Tanja, frisch getrennt von Marc dem Arsch, ihrem Ex, den sie mit einer anderen im Bett erwischt hat, ist auf der Suche nach einer neuen Wohnung. In Stuttgart wird sie fündig. Die Traumwohnung befindet sich in einem Altbau in bester Lage mit drei Zimmern und einer Dusche inmitten der Küche, ist aber leider unbezahlbar. Tanja aber weiß Rat. Mit der Hilfe ihres Chefs Fritz sucht sie nach Mitbewohnern und kommt so nicht nur auf den Hund sondern auch zu zwei wirklichen Sahneschnitten namens Rolf und Chris, die die hübsche Wohnung fortan mit Tanja teilen. Als neuen Liebhaber kann sich Tanja eigentlich gar nicht zwischen den zwei netten Typen entscheiden, aber sie muss es auch gar nicht, denn Chris und Rolf sind schwul. Tanja aber tragen sie auf Händen. Der Prosecco fließt in Strömen, kochen können die Herren auch und dank des floristischen Wissens von Chris wird die Wohnung schon bald zur grünen Oase. Alles scheint perfekt, aber dann verliert Tanja ihren Job und macht einige ganz merkwürdige Erfahrungen im Rahmen ihrer Jobsuche. Als dann noch im Beisein von Tanja der Mops ihres Mitbewohners Rolf, genannt „Earl of Cockwood“ eine Pudeldame besteigt, scheint das Chaos perfekt.
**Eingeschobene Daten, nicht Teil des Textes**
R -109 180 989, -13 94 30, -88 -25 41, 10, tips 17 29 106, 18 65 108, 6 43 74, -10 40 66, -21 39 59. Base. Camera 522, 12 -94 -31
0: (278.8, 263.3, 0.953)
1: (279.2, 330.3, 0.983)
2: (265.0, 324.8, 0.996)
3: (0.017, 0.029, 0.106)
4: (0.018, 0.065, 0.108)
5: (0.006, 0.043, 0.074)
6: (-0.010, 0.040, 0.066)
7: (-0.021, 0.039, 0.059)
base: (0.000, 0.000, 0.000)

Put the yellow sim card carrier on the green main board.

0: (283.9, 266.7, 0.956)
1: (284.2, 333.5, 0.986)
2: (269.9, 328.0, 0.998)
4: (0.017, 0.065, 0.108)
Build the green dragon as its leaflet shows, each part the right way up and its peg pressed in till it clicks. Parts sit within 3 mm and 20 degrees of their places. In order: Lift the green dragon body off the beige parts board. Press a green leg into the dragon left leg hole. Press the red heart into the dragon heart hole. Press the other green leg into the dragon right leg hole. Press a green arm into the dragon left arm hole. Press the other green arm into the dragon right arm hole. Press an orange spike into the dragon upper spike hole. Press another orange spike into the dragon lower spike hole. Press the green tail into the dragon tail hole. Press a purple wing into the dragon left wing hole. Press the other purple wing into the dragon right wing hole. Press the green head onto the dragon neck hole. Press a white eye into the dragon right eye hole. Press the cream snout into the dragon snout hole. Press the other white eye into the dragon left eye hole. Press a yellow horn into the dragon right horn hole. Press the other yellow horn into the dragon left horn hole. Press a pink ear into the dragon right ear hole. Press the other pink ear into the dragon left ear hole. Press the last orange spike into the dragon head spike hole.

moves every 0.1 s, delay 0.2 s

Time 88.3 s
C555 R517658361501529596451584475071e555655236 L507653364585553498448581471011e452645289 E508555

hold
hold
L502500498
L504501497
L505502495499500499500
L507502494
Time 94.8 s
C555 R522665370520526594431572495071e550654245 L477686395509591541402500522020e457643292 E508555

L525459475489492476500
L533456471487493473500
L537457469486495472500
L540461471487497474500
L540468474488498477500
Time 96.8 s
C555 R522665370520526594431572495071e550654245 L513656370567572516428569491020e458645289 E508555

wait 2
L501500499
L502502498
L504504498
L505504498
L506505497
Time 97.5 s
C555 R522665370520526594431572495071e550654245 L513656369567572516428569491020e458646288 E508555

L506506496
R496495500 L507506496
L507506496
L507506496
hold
„Nicht ohne meinen Mops“ ist Chicklit pur, wunderbar komische und einfach nur schräge Unterhaltung. Ein Roman für alle, die einmal von Herzen lachen wollen und denen auch sonderbare Lebenssituationen möglich scheinen. Die schwulen Mitbewohner jedenfalls würde ich mir schon gerne für eine Weile ausleihen, aber vielleicht ist die Beschreibung der netten Herren gar nicht einmal so weit hergeholt. Meine eigene Erfahrung sagt mir, dass gerade homosexuelle Männer wirklich Frauen verstehen und das merkt man doch hier, oder?
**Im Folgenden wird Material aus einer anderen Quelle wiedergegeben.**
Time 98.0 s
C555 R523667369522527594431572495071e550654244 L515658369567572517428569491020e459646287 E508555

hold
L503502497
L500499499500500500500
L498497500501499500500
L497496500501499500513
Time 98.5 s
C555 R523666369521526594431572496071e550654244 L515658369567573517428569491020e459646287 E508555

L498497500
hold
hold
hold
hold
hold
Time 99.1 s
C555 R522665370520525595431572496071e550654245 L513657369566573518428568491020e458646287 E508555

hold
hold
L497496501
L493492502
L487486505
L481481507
Dieser Frauenroman ist natürlich nur etwas für Liebhaber dieses Genres. Jeder, der ernstere Themen bevorzugt und dem das Herz nicht auf der Zunge liegt, ist hier sicher falsch bedient. „Wenn der Mops mal mit dem Pudel sorgt das ordentlich für Trubel.“ Vor allem die Manieren dieses bellenden Hauptdarstellers sind einfach nur mopsig und zum heulen komisch.